Not only does her model explain the engine by which sunspots are created, it explains how the cycle occurs and how both the polarity of the Sun's poles, and individual sunspots, are altered with each cycle. It also goes some way towards explaining how the Sun manages to conserve its magnetic material, despite blowing billions of tons of it into space every year.

Forecasts

Earlier this year Dr Dikipati put her head on the block and said her sunspot model forecasts a very energetic forthcoming Cycle 24 which could be between 30 and 50% stronger than Cycle 23 just ended. To do this forecast she reached back to earlier cycles. Other forecasters, who use what are often called precurser methods, look at elements of the cycle just gone.

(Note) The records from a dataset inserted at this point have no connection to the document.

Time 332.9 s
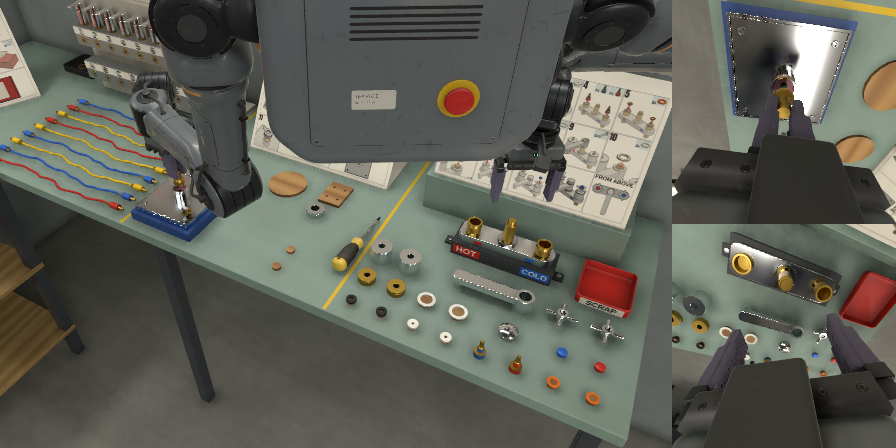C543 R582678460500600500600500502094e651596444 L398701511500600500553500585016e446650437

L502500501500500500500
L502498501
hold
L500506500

One such forecast was made by Miruna Popescu, a researcher at Armagh Observatory. She looked at the energy given off by coronal mass ejections towards the end of Cycle 23 just gone. She theorised that if they are very energetic, then there will be less magnetic material available for the next cycle.

Indeed the last two years of Cycle of 23 were noteworthy for a series of large coronal mass ejections on the Sun which hurled multi-billion ton clouds of magnetic material into space. Some of them were the largest CMEs ever recorded. She suggests that this reduces the amount of magnetism available for the upcoming Cycle 24. Other forecasters have even suggested that the Sun may be entering into a long quiet period, similar to the famous Maunder Minimum of the 17th Century when no sunspots whatever were recorded for many years.

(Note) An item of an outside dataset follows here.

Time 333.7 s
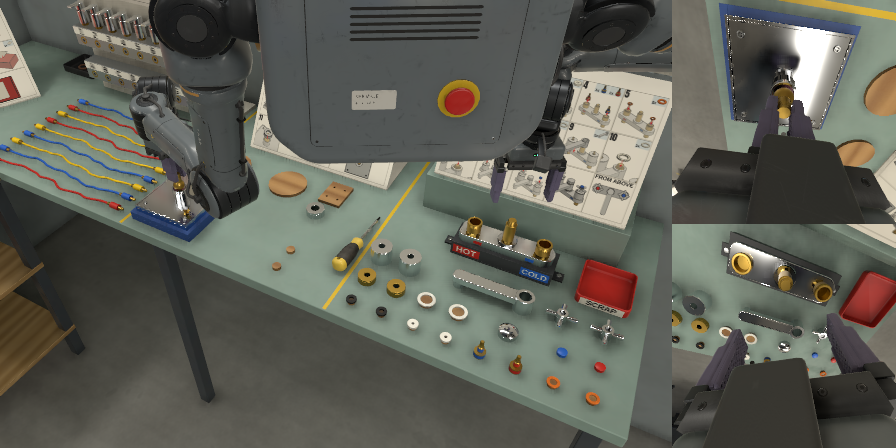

Miruna is not yet laying bets that she's right. "Mine is an emperical method and one can never be really sure," she explained. For the moment she's quite lukewarm about Dr Dikpati's theory although she is impressed about the breadth of her model. For example, while most other theories simply look at what goes on on the surface, Dr Dikpati is probing deep into the Sun's interior.

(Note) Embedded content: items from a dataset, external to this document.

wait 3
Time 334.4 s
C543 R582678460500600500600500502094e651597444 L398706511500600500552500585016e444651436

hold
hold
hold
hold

"She's using some very good data sets. If it works it will be quite a breakthrough," she said. However, if the recent sunspots really do signal the start of Cycle Number 24, Dikpati's predictions are already wrong, said Miruna. "She predicted the new cycle would start in late 2007 or early 2008," Popescu points out.

But, Dr Dikpati says she has confidence in her forecasts because none of the previous models were complete dynamo based schemes.

"They all considered the least active portion, or minima, of the previous cycle past minima because in a minima polar field becomes strongest so they considered the polar field of the past minima and then they tried to predict the next cycle's maxima but there is no strong physical grounds for that."

"My scheme says features of the last minima cannot be the determining factor because you need two cycles," Dr Dikpati said recently. "To predict cycle 24 I need the polar field pattern of cycle 22 more than 23 or 21. There is a memory effect. The polar field of the previous minima is strongest just 5.5 years laier; but the sun's memory effect is 17 to 21 years."